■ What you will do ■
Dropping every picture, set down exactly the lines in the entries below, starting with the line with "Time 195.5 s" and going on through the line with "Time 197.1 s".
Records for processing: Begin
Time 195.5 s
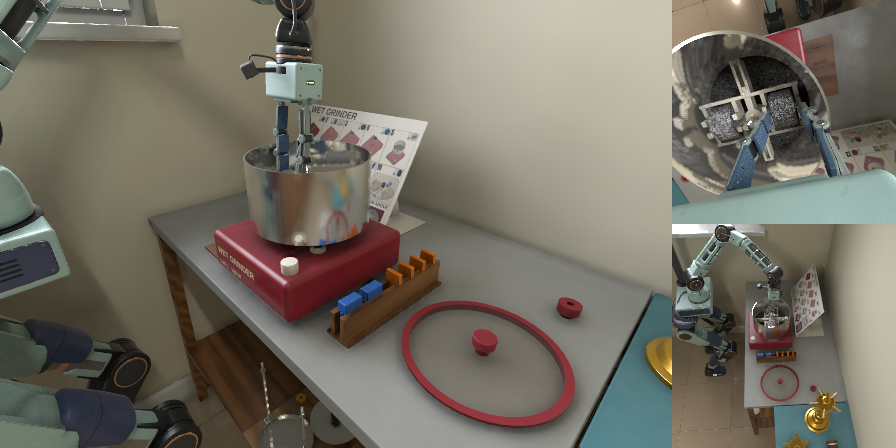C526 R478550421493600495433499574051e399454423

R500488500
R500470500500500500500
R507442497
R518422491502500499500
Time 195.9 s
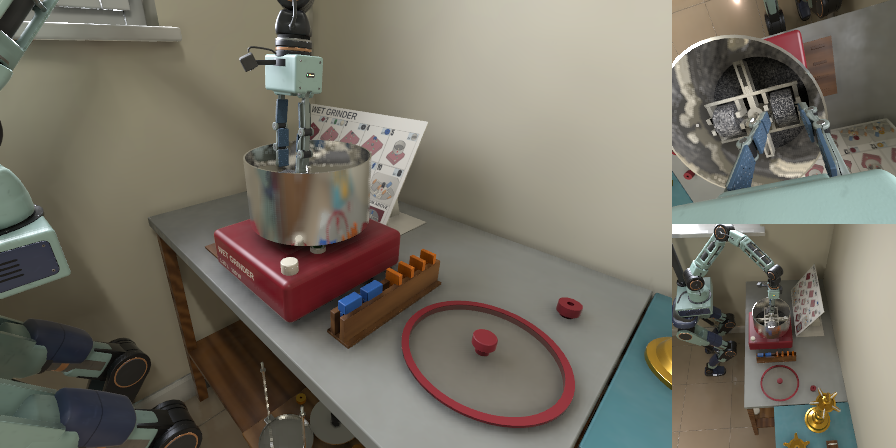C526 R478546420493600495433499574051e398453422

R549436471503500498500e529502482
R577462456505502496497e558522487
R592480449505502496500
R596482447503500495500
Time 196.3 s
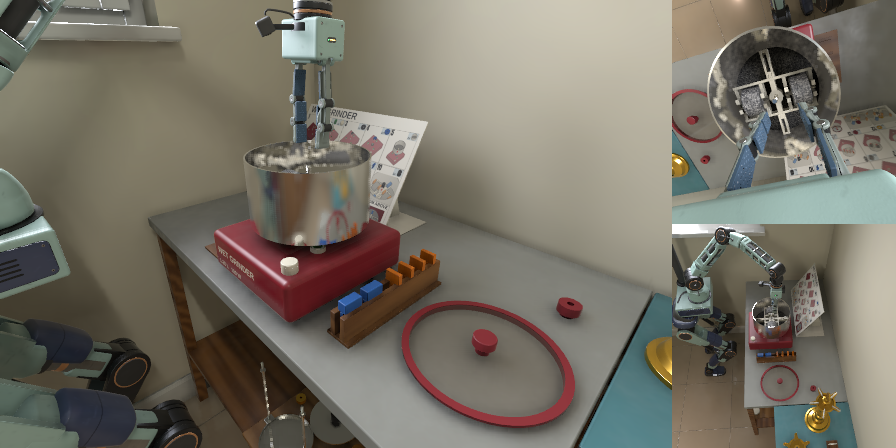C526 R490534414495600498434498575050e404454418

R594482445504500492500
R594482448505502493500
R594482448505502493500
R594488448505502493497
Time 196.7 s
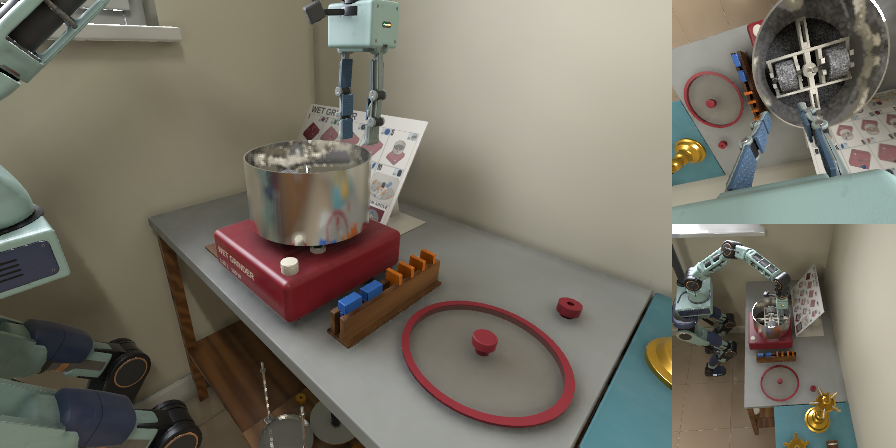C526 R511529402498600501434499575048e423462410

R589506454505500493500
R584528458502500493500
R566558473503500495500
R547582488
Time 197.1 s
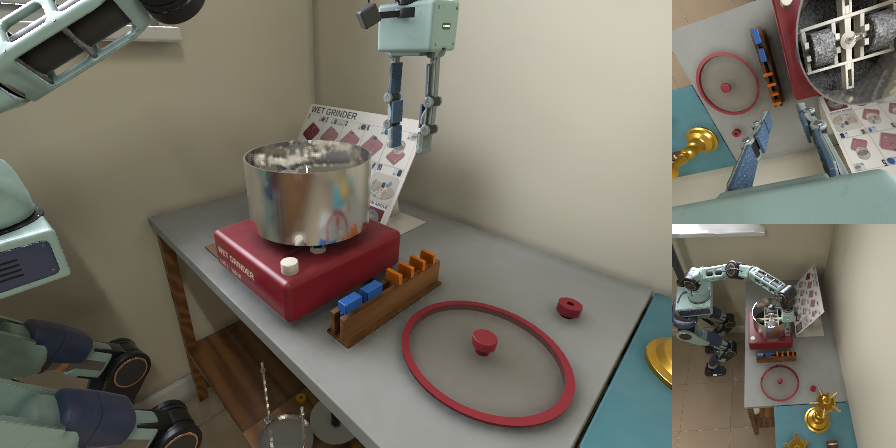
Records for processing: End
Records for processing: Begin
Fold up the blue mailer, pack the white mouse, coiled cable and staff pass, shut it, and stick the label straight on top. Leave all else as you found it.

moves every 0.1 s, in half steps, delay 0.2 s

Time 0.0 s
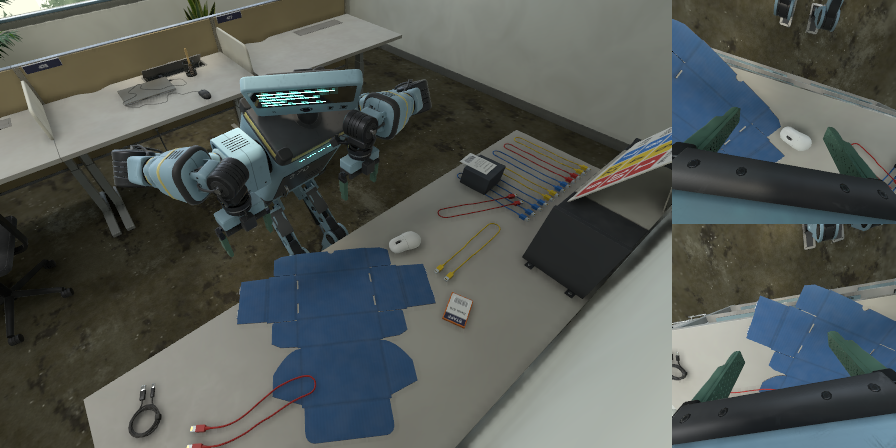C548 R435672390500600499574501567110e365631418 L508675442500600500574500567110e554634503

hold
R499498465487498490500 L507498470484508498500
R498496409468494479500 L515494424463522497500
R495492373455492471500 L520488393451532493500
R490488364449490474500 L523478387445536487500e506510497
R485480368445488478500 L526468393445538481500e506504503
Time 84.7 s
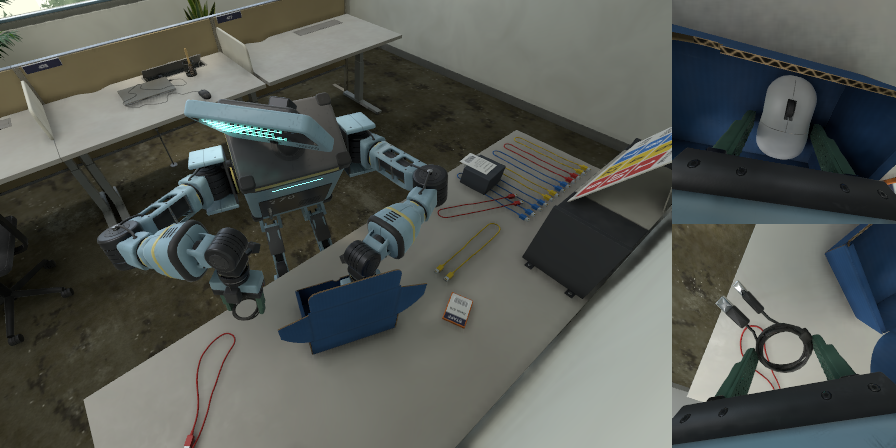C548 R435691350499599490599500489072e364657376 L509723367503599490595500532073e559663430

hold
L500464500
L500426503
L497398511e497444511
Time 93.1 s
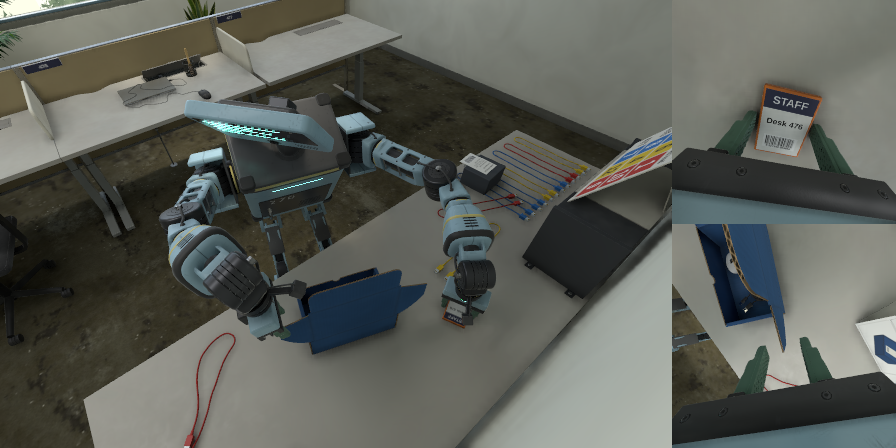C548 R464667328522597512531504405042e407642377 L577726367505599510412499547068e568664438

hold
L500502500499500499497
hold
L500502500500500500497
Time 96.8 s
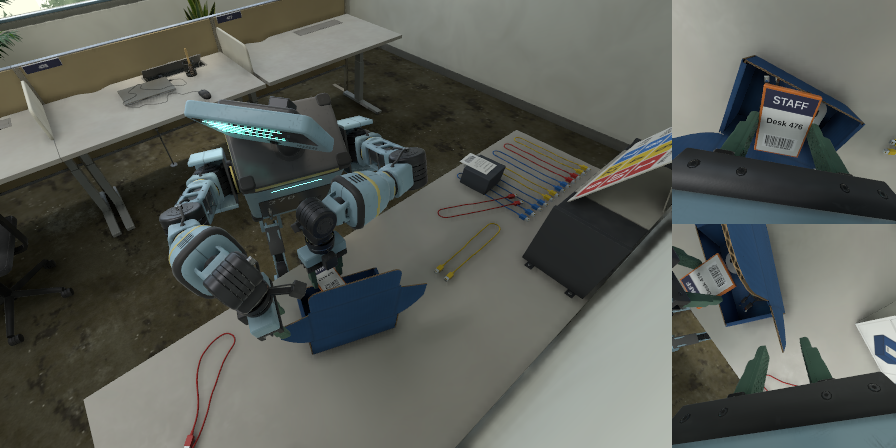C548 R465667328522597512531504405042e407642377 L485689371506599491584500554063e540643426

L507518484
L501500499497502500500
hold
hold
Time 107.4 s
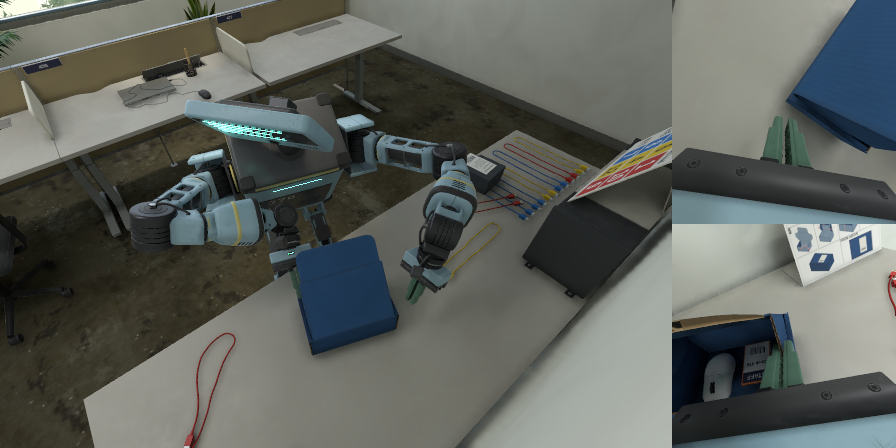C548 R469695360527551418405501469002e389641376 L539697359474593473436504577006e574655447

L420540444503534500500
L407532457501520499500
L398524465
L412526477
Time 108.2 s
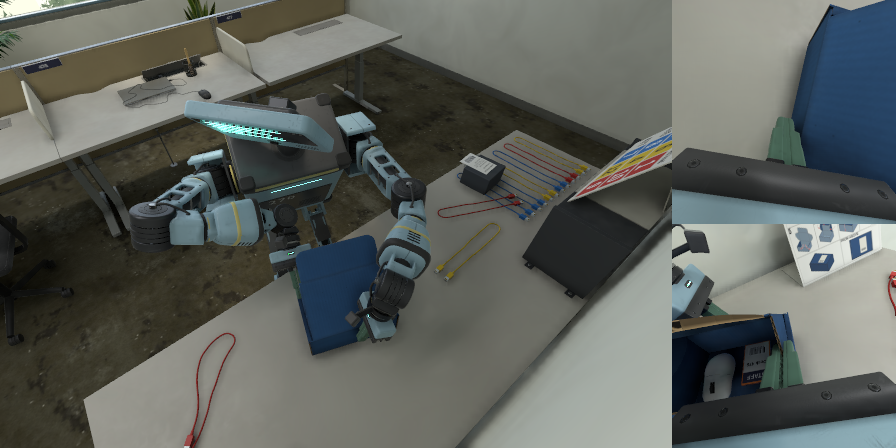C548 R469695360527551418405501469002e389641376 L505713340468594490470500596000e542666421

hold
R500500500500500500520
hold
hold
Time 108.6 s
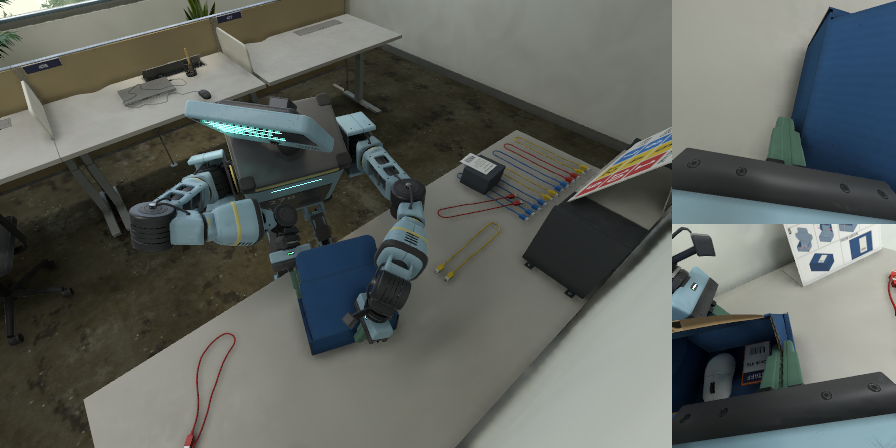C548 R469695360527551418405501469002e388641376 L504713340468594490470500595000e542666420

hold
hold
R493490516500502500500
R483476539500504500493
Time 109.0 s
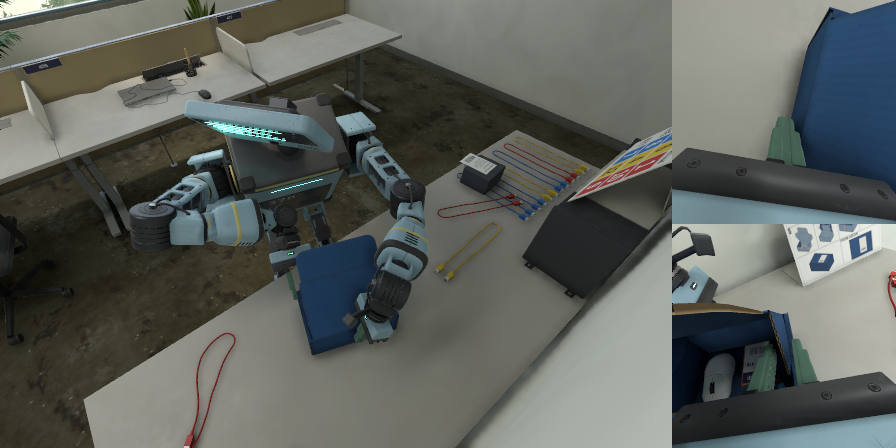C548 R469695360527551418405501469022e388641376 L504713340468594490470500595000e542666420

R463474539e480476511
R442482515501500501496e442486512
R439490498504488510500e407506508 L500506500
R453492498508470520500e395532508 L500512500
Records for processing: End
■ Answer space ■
Time 195.5 s
C526 R478550421493600495433499574051e399454423

R500488500
R500470500500500500500
R507442497
R518422491502500499500
Time 195.9 s
C526 R478546420493600495433499574051e398453422

R549436471503500498500e529502482
R577462456505502496497e558522487
R592480449505502496500
R596482447503500495500
Time 196.3 s
C526 R490534414495600498434498575050e404454418

R594482445504500492500
R594482448505502493500
R594482448505502493500
R594488448505502493497
Time 196.7 s
C526 R511529402498600501434499575048e423462410

R589506454505500493500
R584528458502500493500
R566558473503500495500
R547582488
Time 197.1 s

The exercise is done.